Очнулся Элия внезапно, как от удара хлыста. Веселые желтые солнечные зайчики на дощатой стене подсказали — рассвело уже давно. Жрец ощутил во рту следы ночевки табуна диких коней. Причем животные не убрались восвояси с пробуждением, а просто переместились в виски, где затеяли веселые скачки. Он попробовал воззвать к милости Богов, конюшенные сравнения продолжались — место языка во рту занял копытный рашпиль.
Преодолевая головокружение и тошноту, Элия перевернулся на живот и встал на четвереньки.
— Как же мне плохо, Хортал Всеблагий, — пробормотал он, не уверенный, впрочем, что правильно выговаривает слова.
— Я здесь, — донесся до его ушей спокойный уверенный в своей силе голос.
— А? Что? — жрец, забыв о бедственном состоянии своего здоровья, сел, ошалело уставившись на улыбающегося Бога.
— В чем дело? Ты думал — вчерашнее приключение плод злоупотребления соком лозы виноградной?
— Угу.

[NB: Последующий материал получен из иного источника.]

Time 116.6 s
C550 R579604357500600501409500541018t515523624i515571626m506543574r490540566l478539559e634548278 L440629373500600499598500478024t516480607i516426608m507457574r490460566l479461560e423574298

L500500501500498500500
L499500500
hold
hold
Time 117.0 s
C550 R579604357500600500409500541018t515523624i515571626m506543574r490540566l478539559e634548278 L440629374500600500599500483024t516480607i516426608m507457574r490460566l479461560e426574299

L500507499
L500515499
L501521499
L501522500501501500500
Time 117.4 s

Надеялся, что все примерещилось.
— Как видишь, нет.
— Жаль, жаль… Сколько я дрых? — ощупывая голову, пробормотал Элия.
— Светило, которое вы в неразумии своем зовете моей колесницей, перевалило зенит.
— Значит, нам осталось существовать всего полдня и ночь…

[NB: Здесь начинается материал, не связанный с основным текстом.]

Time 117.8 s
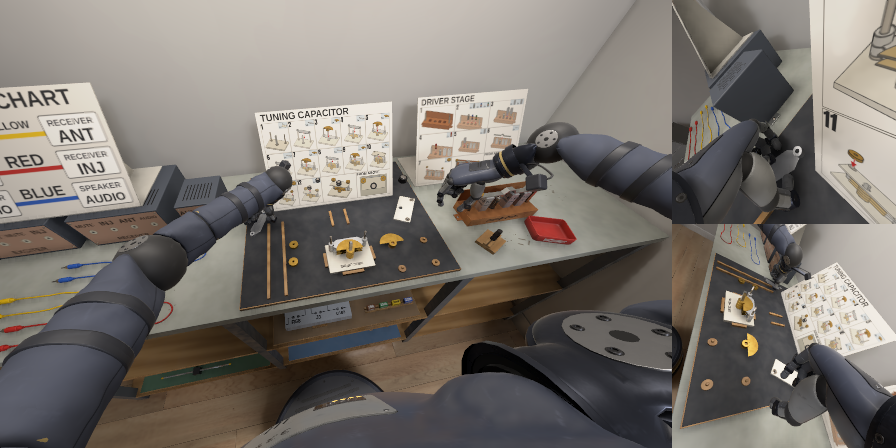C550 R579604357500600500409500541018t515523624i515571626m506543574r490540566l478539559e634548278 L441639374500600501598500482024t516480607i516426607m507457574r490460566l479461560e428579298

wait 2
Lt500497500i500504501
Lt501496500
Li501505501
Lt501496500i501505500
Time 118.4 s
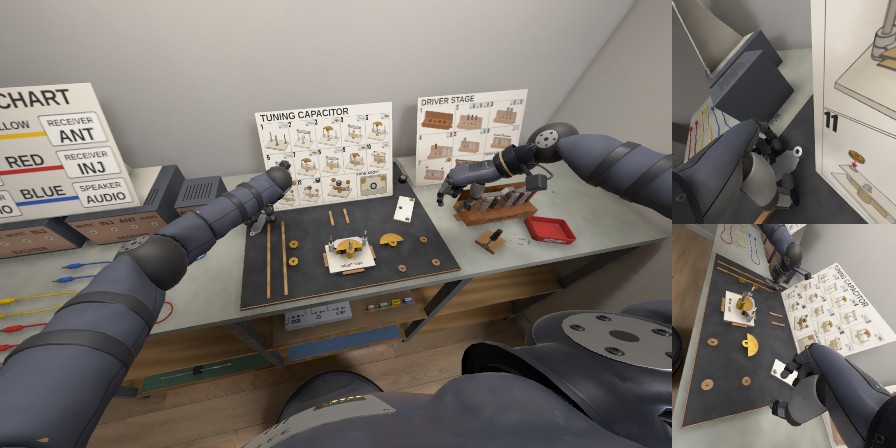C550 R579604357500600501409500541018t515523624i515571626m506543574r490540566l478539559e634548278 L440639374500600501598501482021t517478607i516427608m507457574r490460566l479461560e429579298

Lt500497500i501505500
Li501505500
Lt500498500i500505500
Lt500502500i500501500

— И еще пятьсот лет. Самое малое, — неожиданно улыбнулся Хортал.
Странное дело, недостающие вчера зубы были целы и невредимы. Да и сам Бог выпрямлялся, светлел лицом на глазах.
— Ничего не понимаю.
— Хлебни, — мускулистая рука с ухоженными ногтями протянула жрецу кружку с остатками вина.

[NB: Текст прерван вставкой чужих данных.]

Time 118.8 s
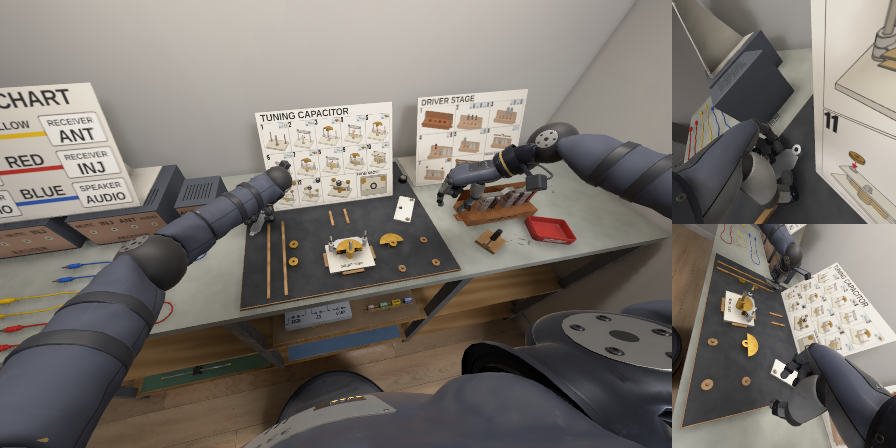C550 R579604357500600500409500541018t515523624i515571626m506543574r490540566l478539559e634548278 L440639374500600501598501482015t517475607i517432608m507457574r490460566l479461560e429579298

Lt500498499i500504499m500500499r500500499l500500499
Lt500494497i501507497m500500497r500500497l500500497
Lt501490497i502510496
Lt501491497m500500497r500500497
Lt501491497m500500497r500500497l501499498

Элия благодарно кивнул и тут же пожалел об этом.
— Пей, пей. Должен признаться, если бы не ты, я уничтожил бы всех людей без малейшего зазрения совести.
— Что же изменилось? — Элия задержал дыхание и отхлебнул теплого противного пойла.
— Вчерашняя компания, — Хортал помедлил, как бы подбирая слова. — Все эти люди не из высших слоев общества, но они сохранили природную доброту и искренность. Они не врали, не жульничали, не искали выгоды в моем обществе. Они не видели во мне Бога, а лишь горбатого оборванца, политого твоей, так уж вышло, мочой. И, сами того не зная, они дали всему человечеству еще один шанс.
— Вот те раз, — порция хмельного, как десятки раз до того, на глазах возвращала жреца к жизни. — И как ты об этом… Прости, Всеблагий, ты же читаешь в душах. Не так ли?
— Истинно так, непутевый сын мой. Пусть их нынешняя доля не так завидна, как у старшего мытаря пейнорского порта, но каждому оказался в прошлом по силам такой подвиг духа, что я не могу так запросто взять и…
— Значит жизнь продолжается?
— Живите. Грешите. Не без удовольствия. Жаль, что никто не поверит твоей истории, вздумай ты поделиться с кем-либо событиями минувшей ночи.
— А мои друзья? Они же…
— Никто из них не вспомнит вонючего горбуна, сыпавшего золотом направо и налево. В обмен на отнятые кусочки памяти каждый получил исполнение своего самого сокровенного желания.
— Значит тот юноша, он прозрел?..
— Да, прозрел и сможет исполнить долг всей своей жизни. Протяни и ты руки, Элия. Ладонями вверх.
Священнослужитель повиновался.
— Я наделяю твою левую руку способностью исцелять самые тяжелые раны и самые гнусные болезни. Береги этот дар. Я могу его и отобрать, если ты воспользуешься им против совести. А правой рукой ты сможешь создавать светящиеся шары. Помнишь наше знакомство? И без всяких там заклинаний. Прощай, Элия, спаситель человечества.
Бог открыл дверь каморки и за ней, вместо заплеванного коридора, возникла сияющая ослепительной белизной пустота.
— Э-э-э, постой, Хортал… А моя память? Ты разве не заберешь ее?
— К чему? Кто поверит такому пропойце, как ты? Ишь ты, с Громовержцем он нарезался! Ври да не завирайся…
С этими словами облаченный уже, как положено, в белую тунику и сияющий венец Бог шагнул в дверной проем, оставив озадаченного жреца наедине с недопитой кружкой. Дверь захлопнулась. Элия вздохнул и принялся методично обшаривать складки своего одеяния в поисках какой-нибудь чудом затерявшейся монетки. Спасение человечества следовало немедленно обмыть.
октябрь 2002 г.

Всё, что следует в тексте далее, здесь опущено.